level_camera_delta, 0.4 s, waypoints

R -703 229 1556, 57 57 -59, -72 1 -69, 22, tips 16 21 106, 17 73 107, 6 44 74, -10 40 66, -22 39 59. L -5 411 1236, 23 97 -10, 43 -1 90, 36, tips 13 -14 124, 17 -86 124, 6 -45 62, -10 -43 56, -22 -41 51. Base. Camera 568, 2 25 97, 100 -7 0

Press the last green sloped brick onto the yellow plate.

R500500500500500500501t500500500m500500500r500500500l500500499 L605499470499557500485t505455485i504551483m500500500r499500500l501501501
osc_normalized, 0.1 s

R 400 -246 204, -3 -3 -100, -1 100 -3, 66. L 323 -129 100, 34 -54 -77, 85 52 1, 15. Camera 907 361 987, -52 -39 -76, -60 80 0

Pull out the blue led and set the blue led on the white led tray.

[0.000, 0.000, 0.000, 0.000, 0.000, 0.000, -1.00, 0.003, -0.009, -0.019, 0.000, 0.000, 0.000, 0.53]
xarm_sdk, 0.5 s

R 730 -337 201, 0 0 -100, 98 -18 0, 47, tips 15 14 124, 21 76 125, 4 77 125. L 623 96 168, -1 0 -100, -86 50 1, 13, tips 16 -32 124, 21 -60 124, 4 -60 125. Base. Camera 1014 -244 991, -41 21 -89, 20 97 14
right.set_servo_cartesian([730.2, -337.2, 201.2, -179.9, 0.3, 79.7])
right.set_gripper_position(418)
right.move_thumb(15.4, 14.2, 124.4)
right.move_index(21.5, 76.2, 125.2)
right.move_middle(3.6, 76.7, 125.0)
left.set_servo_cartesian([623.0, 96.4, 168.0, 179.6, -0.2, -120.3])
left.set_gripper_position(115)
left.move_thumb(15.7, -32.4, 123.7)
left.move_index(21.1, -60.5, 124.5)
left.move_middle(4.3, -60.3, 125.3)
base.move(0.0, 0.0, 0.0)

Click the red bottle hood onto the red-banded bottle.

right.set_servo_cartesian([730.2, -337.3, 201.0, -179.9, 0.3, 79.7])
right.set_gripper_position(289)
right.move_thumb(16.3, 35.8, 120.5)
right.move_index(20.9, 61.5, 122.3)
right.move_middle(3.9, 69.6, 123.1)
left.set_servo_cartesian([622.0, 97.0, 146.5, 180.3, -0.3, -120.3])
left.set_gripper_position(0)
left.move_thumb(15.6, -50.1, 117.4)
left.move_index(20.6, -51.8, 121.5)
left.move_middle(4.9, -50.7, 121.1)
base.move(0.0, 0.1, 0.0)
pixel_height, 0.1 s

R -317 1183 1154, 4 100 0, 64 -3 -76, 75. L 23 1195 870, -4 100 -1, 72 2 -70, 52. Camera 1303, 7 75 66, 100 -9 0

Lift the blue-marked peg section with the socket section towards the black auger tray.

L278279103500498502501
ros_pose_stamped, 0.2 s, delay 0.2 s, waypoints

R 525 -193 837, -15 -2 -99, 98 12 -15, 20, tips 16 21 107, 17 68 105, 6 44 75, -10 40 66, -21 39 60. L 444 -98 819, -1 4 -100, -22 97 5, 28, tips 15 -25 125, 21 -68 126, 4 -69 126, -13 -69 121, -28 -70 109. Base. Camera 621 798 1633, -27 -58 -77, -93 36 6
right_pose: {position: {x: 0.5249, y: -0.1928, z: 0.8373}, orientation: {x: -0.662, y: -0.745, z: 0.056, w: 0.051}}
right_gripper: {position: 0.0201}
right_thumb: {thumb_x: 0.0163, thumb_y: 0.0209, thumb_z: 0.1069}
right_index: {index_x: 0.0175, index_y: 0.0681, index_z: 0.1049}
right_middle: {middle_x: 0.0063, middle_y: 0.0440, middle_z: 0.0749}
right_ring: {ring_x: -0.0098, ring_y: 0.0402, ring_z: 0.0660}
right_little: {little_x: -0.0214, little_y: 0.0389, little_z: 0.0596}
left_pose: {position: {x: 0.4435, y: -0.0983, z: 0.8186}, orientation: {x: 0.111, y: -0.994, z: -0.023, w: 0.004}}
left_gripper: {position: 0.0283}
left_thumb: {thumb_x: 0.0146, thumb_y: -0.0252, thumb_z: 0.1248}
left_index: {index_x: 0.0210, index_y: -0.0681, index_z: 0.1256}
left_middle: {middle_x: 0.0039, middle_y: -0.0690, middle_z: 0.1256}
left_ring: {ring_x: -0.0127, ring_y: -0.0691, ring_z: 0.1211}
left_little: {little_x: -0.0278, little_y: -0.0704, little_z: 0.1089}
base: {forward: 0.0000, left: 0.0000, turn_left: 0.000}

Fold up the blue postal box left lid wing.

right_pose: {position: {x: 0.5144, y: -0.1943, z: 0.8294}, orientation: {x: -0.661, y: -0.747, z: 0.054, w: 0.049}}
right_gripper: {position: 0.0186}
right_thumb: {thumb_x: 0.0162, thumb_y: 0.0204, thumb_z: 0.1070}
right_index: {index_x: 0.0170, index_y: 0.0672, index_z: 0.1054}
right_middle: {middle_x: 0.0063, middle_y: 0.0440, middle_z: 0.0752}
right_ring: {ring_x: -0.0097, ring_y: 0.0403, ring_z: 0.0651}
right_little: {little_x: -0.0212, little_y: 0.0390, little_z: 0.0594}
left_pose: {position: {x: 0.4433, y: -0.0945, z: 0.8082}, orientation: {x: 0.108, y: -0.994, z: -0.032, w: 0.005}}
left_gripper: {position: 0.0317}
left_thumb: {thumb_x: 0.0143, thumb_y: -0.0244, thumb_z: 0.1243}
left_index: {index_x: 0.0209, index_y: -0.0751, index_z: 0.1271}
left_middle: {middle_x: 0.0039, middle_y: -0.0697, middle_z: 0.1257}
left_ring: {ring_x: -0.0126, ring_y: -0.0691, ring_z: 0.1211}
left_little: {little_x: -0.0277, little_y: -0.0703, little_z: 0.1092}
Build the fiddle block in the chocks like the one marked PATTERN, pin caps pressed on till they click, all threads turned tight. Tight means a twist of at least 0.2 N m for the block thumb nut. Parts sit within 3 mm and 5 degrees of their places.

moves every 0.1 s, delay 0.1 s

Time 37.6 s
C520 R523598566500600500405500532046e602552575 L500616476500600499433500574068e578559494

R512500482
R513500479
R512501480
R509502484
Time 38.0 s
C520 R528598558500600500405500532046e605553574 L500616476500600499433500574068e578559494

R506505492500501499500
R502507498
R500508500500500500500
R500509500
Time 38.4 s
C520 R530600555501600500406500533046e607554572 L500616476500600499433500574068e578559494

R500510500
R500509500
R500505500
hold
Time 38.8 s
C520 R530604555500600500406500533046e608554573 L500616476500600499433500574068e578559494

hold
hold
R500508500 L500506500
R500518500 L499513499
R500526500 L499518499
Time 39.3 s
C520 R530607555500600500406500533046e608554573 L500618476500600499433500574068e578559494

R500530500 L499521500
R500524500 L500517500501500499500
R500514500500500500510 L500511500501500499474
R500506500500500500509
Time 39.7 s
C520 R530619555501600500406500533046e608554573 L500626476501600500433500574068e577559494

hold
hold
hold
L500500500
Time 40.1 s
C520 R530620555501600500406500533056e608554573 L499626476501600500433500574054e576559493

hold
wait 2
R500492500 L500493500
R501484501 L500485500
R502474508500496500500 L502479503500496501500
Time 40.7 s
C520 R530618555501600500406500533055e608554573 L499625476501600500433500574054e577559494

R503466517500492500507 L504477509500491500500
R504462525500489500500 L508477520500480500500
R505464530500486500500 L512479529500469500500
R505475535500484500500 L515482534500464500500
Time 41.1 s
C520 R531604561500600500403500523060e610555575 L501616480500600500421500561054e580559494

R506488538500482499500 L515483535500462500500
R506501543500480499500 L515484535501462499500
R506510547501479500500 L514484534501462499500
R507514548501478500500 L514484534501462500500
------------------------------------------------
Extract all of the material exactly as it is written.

level_camera_delta, 0.4 s, waypoints

R -703 229 1556, 57 57 -59, -72 1 -69, 22, tips 16 21 106, 17 73 107, 6 44 74, -10 40 66, -22 39 59. L -5 411 1236, 23 97 -10, 43 -1 90, 36, tips 13 -14 124, 17 -86 124, 6 -45 62, -10 -43 56, -22 -41 51. Base. Camera 568, 2 25 97, 100 -7 0

Press the last green sloped brick onto the yellow plate.

R500500500500500500501t500500500m500500500r500500500l500500499 L605499470499557500485t505455485i504551483m500500500r499500500l501501501
osc_normalized, 0.1 s

R 400 -246 204, -3 -3 -100, -1 100 -3, 66. L 323 -129 100, 34 -54 -77, 85 52 1, 15. Camera 907 361 987, -52 -39 -76, -60 80 0

Pull out the blue led and set the blue led on the white led tray.

[0.000, 0.000, 0.000, 0.000, 0.000, 0.000, -1.00, 0.003, -0.009, -0.019, 0.000, 0.000, 0.000, 0.53]
xarm_sdk, 0.5 s

R 730 -337 201, 0 0 -100, 98 -18 0, 47, tips 15 14 124, 21 76 125, 4 77 125. L 623 96 168, -1 0 -100, -86 50 1, 13, tips 16 -32 124, 21 -60 124, 4 -60 125. Base. Camera 1014 -244 991, -41 21 -89, 20 97 14
right.set_servo_cartesian([730.2, -337.2, 201.2, -179.9, 0.3, 79.7])
right.set_gripper_position(418)
right.move_thumb(15.4, 14.2, 124.4)
right.move_index(21.5, 76.2, 125.2)
right.move_middle(3.6, 76.7, 125.0)
left.set_servo_cartesian([623.0, 96.4, 168.0, 179.6, -0.2, -120.3])
left.set_gripper_position(115)
left.move_thumb(15.7, -32.4, 123.7)
left.move_index(21.1, -60.5, 124.5)
left.move_middle(4.3, -60.3, 125.3)
base.move(0.0, 0.0, 0.0)

Click the red bottle hood onto the red-banded bottle.

right.set_servo_cartesian([730.2, -337.3, 201.0, -179.9, 0.3, 79.7])
right.set_gripper_position(289)
right.move_thumb(16.3, 35.8, 120.5)
right.move_index(20.9, 61.5, 122.3)
right.move_middle(3.9, 69.6, 123.1)
left.set_servo_cartesian([622.0, 97.0, 146.5, 180.3, -0.3, -120.3])
left.set_gripper_position(0)
left.move_thumb(15.6, -50.1, 117.4)
left.move_index(20.6, -51.8, 121.5)
left.move_middle(4.9, -50.7, 121.1)
base.move(0.0, 0.1, 0.0)
pixel_height, 0.1 s

R -317 1183 1154, 4 100 0, 64 -3 -76, 75. L 23 1195 870, -4 100 -1, 72 2 -70, 52. Camera 1303, 7 75 66, 100 -9 0

Lift the blue-marked peg section with the socket section towards the black auger tray.

L278279103500498502501
ros_pose_stamped, 0.2 s, delay 0.2 s, waypoints

R 525 -193 837, -15 -2 -99, 98 12 -15, 20, tips 16 21 107, 17 68 105, 6 44 75, -10 40 66, -21 39 60. L 444 -98 819, -1 4 -100, -22 97 5, 28, tips 15 -25 125, 21 -68 126, 4 -69 126, -13 -69 121, -28 -70 109. Base. Camera 621 798 1633, -27 -58 -77, -93 36 6
right_pose: {position: {x: 0.5249, y: -0.1928, z: 0.8373}, orientation: {x: -0.662, y: -0.745, z: 0.056, w: 0.051}}
right_gripper: {position: 0.0201}
right_thumb: {thumb_x: 0.0163, thumb_y: 0.0209, thumb_z: 0.1069}
right_index: {index_x: 0.0175, index_y: 0.0681, index_z: 0.1049}
right_middle: {middle_x: 0.0063, middle_y: 0.0440, middle_z: 0.0749}
right_ring: {ring_x: -0.0098, ring_y: 0.0402, ring_z: 0.0660}
right_little: {little_x: -0.0214, little_y: 0.0389, little_z: 0.0596}
left_pose: {position: {x: 0.4435, y: -0.0983, z: 0.8186}, orientation: {x: 0.111, y: -0.994, z: -0.023, w: 0.004}}
left_gripper: {position: 0.0283}
left_thumb: {thumb_x: 0.0146, thumb_y: -0.0252, thumb_z: 0.1248}
left_index: {index_x: 0.0210, index_y: -0.0681, index_z: 0.1256}
left_middle: {middle_x: 0.0039, middle_y: -0.0690, middle_z: 0.1256}
left_ring: {ring_x: -0.0127, ring_y: -0.0691, ring_z: 0.1211}
left_little: {little_x: -0.0278, little_y: -0.0704, little_z: 0.1089}
base: {forward: 0.0000, left: 0.0000, turn_left: 0.000}

Fold up the blue postal box left lid wing.

right_pose: {position: {x: 0.5144, y: -0.1943, z: 0.8294}, orientation: {x: -0.661, y: -0.747, z: 0.054, w: 0.049}}
right_gripper: {position: 0.0186}
right_thumb: {thumb_x: 0.0162, thumb_y: 0.0204, thumb_z: 0.1070}
right_index: {index_x: 0.0170, index_y: 0.0672, index_z: 0.1054}
right_middle: {middle_x: 0.0063, middle_y: 0.0440, middle_z: 0.0752}
right_ring: {ring_x: -0.0097, ring_y: 0.0403, ring_z: 0.0651}
right_little: {little_x: -0.0212, little_y: 0.0390, little_z: 0.0594}
left_pose: {position: {x: 0.4433, y: -0.0945, z: 0.8082}, orientation: {x: 0.108, y: -0.994, z: -0.032, w: 0.005}}
left_gripper: {position: 0.0317}
left_thumb: {thumb_x: 0.0143, thumb_y: -0.0244, thumb_z: 0.1243}
left_index: {index_x: 0.0209, index_y: -0.0751, index_z: 0.1271}
left_middle: {middle_x: 0.0039, middle_y: -0.0697, middle_z: 0.1257}
left_ring: {ring_x: -0.0126, ring_y: -0.0691, ring_z: 0.1211}
left_little: {little_x: -0.0277, little_y: -0.0703, little_z: 0.1092}
Build the fiddle block in the chocks like the one marked PATTERN, pin caps pressed on till they click, all threads turned tight. Tight means a twist of at least 0.2 N m for the block thumb nut. Parts sit within 3 mm and 5 degrees of their places.

moves every 0.1 s, delay 0.1 s

Time 37.6 s
C520 R523598566500600500405500532046e602552575 L500616476500600499433500574068e578559494

R512500482
R513500479
R512501480
R509502484
Time 38.0 s
C520 R528598558500600500405500532046e605553574 L500616476500600499433500574068e578559494

R506505492500501499500
R502507498
R500508500500500500500
R500509500
Time 38.4 s
C520 R530600555501600500406500533046e607554572 L500616476500600499433500574068e578559494

R500510500
R500509500
R500505500
hold
Time 38.8 s
C520 R530604555500600500406500533046e608554573 L500616476500600499433500574068e578559494

hold
hold
R500508500 L500506500
R500518500 L499513499
R500526500 L499518499
Time 39.3 s
C520 R530607555500600500406500533046e608554573 L500618476500600499433500574068e578559494

R500530500 L499521500
R500524500 L500517500501500499500
R500514500500500500510 L500511500501500499474
R500506500500500500509
Time 39.7 s
C520 R530619555501600500406500533046e608554573 L500626476501600500433500574068e577559494

hold
hold
hold
L500500500
Time 40.1 s
C520 R530620555501600500406500533056e608554573 L499626476501600500433500574054e576559493

hold
wait 2
R500492500 L500493500
R501484501 L500485500
R502474508500496500500 L502479503500496501500
Time 40.7 s
C520 R530618555501600500406500533055e608554573 L499625476501600500433500574054e577559494

R503466517500492500507 L504477509500491500500
R504462525500489500500 L508477520500480500500
R505464530500486500500 L512479529500469500500
R505475535500484500500 L515482534500464500500
Time 41.1 s
C520 R531604561500600500403500523060e610555575 L501616480500600500421500561054e580559494

R506488538500482499500 L515483535500462500500
R506501543500480499500 L515484535501462499500
R506510547501479500500 L514484534501462499500
R507514548501478500500 L514484534501462500500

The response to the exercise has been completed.